Anyway all that has changed with the release of TMT3. Rock solid playback. No jerkiness at all., excellent sound(with one gotcha of which more later) and a fantastic image. On top of which the integration into Media centre is just excellent. I know it is actually shelling out to an external application but it just doesn’t feel like it is.

My only gripe is that I use an sp-dif output to my speaker system and whilst the volume control in Media Center happily controls this, the one in TMT3 doesn’t. Funnily enough mute does still work.

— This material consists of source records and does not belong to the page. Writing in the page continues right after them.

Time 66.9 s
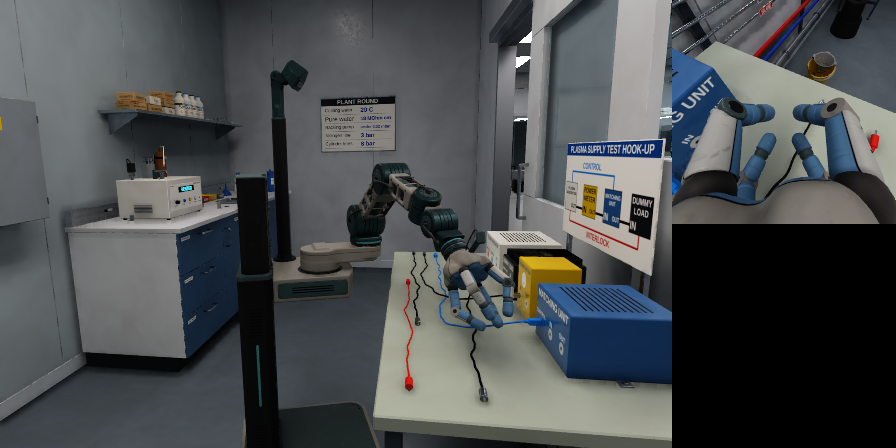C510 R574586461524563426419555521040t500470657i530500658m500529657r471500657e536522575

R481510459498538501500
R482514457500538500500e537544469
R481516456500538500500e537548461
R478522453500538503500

Ignoring that one gripe though it is a very solid contender for the Cyberlink crown especially as it still supports HDDVD which Cyberlink doesn’t in its recent incarnations.

I would go as far as saying it is now my player of choice.

Note: only the platinum edition supports Blu-Ray/HDDVD and as ever with the costs of licensing the included technologies the price is a little steep but google for discount codes.